The approach to create the HERO Registry builds on other efforts to gather data quickly in order to understand the spread, scope and nature of the novel coronavirus.

For example, Apple and Google last week announced that they will work together to engage as many smartphone users to help in disease-tracking and prevention efforts. The companies have plans to launch APIs that will enable interoperability between iOS and Android products by way of official apps from public health authorities.

Similarly, LabCorp and Ciox released information on an initiative to create a registry that will contain HIPAA-compliant data sets that clinical researchers will be able to use to better understand and characterize COVID-19 diagnoses and treatments. Ciox’s Real Word Data division will access and curate those clinical data sets, which will scale over the coming weeks and months to eventually aggregate millions of data points.

Additionally, Kinsa Health has been using uploaded temperature readings from a million users of its digital thermometers to map atypical fevers, which the company believes are leading indicators of potential COVID-19 outbreaks.

ON THE RECORD

The registry seeks to engage healthcare workers in a research community, understand their experiences and interests, and track critical health outcomes associated with caring for patients with COVID-19, such as stress and burnout, said Emily O’Brien, principal investigator of the HERO Registry and assistant professor in Duke’s Department of Population Health Sciences.

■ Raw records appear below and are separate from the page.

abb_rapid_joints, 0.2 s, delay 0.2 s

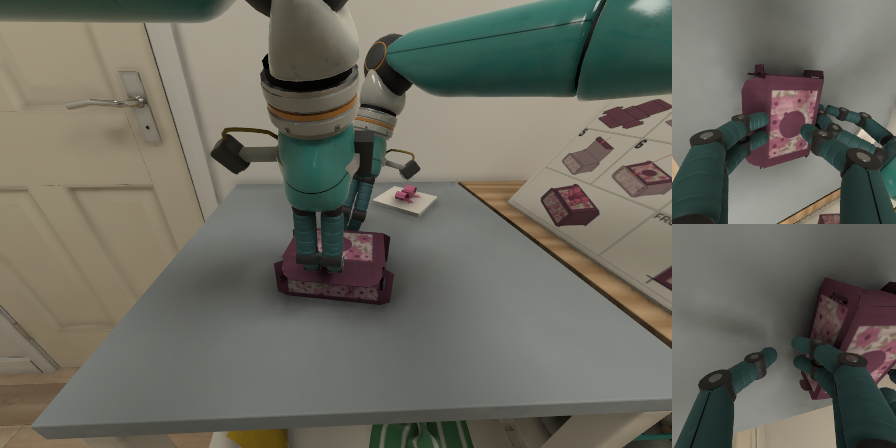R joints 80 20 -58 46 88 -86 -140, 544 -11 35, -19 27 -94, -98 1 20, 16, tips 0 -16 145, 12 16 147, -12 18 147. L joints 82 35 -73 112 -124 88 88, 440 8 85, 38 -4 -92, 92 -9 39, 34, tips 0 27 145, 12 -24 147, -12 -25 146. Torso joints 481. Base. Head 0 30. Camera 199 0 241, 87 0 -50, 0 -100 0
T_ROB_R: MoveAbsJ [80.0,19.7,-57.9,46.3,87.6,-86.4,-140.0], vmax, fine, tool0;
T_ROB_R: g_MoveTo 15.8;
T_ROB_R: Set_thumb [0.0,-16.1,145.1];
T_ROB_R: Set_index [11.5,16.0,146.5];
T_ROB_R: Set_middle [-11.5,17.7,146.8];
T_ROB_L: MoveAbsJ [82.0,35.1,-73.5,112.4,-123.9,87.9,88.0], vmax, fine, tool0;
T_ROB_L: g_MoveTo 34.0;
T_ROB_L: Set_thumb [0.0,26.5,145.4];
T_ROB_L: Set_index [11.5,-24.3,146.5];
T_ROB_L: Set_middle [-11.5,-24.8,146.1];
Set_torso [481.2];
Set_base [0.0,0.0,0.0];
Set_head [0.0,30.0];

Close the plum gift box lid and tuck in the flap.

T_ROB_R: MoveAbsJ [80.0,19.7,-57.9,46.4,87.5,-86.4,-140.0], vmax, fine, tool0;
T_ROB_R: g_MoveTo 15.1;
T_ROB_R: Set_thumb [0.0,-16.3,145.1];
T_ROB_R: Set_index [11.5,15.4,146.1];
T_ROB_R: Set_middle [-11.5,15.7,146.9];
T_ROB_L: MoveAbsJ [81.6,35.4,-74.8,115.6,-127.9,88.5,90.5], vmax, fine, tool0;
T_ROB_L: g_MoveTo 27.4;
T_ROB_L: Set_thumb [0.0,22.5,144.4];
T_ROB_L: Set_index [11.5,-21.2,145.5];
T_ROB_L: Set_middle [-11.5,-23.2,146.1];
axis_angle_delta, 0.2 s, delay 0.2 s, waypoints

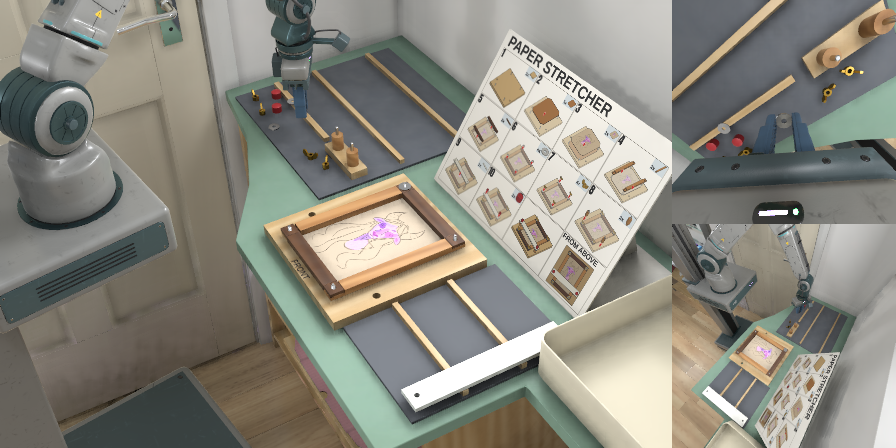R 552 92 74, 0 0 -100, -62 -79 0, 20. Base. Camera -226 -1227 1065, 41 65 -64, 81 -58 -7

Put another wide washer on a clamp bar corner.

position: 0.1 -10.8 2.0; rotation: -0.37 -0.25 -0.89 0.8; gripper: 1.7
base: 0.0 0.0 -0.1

“The HERO Registry will help speed clinical studies that address unmet needs for healthcare workers,” O’Brien added.

“Hospitals, health systems and health plans that participate in PCORnet have worked in partnership for years, and are well poised to deliver fast, reliable research infrastructure to study COVID-19,” said Chris Forrest, MD, co-chair of the HERO Registry and principal investigator of PEDSnet, one of multiple PCORnet Partner Networks. “Infrastructure issues that might cause lag time for other studies are hurdles PCORnet has already crossed. PCORnet was developed for exactly this type of research challenge, and the network is ready to meet the moment.”